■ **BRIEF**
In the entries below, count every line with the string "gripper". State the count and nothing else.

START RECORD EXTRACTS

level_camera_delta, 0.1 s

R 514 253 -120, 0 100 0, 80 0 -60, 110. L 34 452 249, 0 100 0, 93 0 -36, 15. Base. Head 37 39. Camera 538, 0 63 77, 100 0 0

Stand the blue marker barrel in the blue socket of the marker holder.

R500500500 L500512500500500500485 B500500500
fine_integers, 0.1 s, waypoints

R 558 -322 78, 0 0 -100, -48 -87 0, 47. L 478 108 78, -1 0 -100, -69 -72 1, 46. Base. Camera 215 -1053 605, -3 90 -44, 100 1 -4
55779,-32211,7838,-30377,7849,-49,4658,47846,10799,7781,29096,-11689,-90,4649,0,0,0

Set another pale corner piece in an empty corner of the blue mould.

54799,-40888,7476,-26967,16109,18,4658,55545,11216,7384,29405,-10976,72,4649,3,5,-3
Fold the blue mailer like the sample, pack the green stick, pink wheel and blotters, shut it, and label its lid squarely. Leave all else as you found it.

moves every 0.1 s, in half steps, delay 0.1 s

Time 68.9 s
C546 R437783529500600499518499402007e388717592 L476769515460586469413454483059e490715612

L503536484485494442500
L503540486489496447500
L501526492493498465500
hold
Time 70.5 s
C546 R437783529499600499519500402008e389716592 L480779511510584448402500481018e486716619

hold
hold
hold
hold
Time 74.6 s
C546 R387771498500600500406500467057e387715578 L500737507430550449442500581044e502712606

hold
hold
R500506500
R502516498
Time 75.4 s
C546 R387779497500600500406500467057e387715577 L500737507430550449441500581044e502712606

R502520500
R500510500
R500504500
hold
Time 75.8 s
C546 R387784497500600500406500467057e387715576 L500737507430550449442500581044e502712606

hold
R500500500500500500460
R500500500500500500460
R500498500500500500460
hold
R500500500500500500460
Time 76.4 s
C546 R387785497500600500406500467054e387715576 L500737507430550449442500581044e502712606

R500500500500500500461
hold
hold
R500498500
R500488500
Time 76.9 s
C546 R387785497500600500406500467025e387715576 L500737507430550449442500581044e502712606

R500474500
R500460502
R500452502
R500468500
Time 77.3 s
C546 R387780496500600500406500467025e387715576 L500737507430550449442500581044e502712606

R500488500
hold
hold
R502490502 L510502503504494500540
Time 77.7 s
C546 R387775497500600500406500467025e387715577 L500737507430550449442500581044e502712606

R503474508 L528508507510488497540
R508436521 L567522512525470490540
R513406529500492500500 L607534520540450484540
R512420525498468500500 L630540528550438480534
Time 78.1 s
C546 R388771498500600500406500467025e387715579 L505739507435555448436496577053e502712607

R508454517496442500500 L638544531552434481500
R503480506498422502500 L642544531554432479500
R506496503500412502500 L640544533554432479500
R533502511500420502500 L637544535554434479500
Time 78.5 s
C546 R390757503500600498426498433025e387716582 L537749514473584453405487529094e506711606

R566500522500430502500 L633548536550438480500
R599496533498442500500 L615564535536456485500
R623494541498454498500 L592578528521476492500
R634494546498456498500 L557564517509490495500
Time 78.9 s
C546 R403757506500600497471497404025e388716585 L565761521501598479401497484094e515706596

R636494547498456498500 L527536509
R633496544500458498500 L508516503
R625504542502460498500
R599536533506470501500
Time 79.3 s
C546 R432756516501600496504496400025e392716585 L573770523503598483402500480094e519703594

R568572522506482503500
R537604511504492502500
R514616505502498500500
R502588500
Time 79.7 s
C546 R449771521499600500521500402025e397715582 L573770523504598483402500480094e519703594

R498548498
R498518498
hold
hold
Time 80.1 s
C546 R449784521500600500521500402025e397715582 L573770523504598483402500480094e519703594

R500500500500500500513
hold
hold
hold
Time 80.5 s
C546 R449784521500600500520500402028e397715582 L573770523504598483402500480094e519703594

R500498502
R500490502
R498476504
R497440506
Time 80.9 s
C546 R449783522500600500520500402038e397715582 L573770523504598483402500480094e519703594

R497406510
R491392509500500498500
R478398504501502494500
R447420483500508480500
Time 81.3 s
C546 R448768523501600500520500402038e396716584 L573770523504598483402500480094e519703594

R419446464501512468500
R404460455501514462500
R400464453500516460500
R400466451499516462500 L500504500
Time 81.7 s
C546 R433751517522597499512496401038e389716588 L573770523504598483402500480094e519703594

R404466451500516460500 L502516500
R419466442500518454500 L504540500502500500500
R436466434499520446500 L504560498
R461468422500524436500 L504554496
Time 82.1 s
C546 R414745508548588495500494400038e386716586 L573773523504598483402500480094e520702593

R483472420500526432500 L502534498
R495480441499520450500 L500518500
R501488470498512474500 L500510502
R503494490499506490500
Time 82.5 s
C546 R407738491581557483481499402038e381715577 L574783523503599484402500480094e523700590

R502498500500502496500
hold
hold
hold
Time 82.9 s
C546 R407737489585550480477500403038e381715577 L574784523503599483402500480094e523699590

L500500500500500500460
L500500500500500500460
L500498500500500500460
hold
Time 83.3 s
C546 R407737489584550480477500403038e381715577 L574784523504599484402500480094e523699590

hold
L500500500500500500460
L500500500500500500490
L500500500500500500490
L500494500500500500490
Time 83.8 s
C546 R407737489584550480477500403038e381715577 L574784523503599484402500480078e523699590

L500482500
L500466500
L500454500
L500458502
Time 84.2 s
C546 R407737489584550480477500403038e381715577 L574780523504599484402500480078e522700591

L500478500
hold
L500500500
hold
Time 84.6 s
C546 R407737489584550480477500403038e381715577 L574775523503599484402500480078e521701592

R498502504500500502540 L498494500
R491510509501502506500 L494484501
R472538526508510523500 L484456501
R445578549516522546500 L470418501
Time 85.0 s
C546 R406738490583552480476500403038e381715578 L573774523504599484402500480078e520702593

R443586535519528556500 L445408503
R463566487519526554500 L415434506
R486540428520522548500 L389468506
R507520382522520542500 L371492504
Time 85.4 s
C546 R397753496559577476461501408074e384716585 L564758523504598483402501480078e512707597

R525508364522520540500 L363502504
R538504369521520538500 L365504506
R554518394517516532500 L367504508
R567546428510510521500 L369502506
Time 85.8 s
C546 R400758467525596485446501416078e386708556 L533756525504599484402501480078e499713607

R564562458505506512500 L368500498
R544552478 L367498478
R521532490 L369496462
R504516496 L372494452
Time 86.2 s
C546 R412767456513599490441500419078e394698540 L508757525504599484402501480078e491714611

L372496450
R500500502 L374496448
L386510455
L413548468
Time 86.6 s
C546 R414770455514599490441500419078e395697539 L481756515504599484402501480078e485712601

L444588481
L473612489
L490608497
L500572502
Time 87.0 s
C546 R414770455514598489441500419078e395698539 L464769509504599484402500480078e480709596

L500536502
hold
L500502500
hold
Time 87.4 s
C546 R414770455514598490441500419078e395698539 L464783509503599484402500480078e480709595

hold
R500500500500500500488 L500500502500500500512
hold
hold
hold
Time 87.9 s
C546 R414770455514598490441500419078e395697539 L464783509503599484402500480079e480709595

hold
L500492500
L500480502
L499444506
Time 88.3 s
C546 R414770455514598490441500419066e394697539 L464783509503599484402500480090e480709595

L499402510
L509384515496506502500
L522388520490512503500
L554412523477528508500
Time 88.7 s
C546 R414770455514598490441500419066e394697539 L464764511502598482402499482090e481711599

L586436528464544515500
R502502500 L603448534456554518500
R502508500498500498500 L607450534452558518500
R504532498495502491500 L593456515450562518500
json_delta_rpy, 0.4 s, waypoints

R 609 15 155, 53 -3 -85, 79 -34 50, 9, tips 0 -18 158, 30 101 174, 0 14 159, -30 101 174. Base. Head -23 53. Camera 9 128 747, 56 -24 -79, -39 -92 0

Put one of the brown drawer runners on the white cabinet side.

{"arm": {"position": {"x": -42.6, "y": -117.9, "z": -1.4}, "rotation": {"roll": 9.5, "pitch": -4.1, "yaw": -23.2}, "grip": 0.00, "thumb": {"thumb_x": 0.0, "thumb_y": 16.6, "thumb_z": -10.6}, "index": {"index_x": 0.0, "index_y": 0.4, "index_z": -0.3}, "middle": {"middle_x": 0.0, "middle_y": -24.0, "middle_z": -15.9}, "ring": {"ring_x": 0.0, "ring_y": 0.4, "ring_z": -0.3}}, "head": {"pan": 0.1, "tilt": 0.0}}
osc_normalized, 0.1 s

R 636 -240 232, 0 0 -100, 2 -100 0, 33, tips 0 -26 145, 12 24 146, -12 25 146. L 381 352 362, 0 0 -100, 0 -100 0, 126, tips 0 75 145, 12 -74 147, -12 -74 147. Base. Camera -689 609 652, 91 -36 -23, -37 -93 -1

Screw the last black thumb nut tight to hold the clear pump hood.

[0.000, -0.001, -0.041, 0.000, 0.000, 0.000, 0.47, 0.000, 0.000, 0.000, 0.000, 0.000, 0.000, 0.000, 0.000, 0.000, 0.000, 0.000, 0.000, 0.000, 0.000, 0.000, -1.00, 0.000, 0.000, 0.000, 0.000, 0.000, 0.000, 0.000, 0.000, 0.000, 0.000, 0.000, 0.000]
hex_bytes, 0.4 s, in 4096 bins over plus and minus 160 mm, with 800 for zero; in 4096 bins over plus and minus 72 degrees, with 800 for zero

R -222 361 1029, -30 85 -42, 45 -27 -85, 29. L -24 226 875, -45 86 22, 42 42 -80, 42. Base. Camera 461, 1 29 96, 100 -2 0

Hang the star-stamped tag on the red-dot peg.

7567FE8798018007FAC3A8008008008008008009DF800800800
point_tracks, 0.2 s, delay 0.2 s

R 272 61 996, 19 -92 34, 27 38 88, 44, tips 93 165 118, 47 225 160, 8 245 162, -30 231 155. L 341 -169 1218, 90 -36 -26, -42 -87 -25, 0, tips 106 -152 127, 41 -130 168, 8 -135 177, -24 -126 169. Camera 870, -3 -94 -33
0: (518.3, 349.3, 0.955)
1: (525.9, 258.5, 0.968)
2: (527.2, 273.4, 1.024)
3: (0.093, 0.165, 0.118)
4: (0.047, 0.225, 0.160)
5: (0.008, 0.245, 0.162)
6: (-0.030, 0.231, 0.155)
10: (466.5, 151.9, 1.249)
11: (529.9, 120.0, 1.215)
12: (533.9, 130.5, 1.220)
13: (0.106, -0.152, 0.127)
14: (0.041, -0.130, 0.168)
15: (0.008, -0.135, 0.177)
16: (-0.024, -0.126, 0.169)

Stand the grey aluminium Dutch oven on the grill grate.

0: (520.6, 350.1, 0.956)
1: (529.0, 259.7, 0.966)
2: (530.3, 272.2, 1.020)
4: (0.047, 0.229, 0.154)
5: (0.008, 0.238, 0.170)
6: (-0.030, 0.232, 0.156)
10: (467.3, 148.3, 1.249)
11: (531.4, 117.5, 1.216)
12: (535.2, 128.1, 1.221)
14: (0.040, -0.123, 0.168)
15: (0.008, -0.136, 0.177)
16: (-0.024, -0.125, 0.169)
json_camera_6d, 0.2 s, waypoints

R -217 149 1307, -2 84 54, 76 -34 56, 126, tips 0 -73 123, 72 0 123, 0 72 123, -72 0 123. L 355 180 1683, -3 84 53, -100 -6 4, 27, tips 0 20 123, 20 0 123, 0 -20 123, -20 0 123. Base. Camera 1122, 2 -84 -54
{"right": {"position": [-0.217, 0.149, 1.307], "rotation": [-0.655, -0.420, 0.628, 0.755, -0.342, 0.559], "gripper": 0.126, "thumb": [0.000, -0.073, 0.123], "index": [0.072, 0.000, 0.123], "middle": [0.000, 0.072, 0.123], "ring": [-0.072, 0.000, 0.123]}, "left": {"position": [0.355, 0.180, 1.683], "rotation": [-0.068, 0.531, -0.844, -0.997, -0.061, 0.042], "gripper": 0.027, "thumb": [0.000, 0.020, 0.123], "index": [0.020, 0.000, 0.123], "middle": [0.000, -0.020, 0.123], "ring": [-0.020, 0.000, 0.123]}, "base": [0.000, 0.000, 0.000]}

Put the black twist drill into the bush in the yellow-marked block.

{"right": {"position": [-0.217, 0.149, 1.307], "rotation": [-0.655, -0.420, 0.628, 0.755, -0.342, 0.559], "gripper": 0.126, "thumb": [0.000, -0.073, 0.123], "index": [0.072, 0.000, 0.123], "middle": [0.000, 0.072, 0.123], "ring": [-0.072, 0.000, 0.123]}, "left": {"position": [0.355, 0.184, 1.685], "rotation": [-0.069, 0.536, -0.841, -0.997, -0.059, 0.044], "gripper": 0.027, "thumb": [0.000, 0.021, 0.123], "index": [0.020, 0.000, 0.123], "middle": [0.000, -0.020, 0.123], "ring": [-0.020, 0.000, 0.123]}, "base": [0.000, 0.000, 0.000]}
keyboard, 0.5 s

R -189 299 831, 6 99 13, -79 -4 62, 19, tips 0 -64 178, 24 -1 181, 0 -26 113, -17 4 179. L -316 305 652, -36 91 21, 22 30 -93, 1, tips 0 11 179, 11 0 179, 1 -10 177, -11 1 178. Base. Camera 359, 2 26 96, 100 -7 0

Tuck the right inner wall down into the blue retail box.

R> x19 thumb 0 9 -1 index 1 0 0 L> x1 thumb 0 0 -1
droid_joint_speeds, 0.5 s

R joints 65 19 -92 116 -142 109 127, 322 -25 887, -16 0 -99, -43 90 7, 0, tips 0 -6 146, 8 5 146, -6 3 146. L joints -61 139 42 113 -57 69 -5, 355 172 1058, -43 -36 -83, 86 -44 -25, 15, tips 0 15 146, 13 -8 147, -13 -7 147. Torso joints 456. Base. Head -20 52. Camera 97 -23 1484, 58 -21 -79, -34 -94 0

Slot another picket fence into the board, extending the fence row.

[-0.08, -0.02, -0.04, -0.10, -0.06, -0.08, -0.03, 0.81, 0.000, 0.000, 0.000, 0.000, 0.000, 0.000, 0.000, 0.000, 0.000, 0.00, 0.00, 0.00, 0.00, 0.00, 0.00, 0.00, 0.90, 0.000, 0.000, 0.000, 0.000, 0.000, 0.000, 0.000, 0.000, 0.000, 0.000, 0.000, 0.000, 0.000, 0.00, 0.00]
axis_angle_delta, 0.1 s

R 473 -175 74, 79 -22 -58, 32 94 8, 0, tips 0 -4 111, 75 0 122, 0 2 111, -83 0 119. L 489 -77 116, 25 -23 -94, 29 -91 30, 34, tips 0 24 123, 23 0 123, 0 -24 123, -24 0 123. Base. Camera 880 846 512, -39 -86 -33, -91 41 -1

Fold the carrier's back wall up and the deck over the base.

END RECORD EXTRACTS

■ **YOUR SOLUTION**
2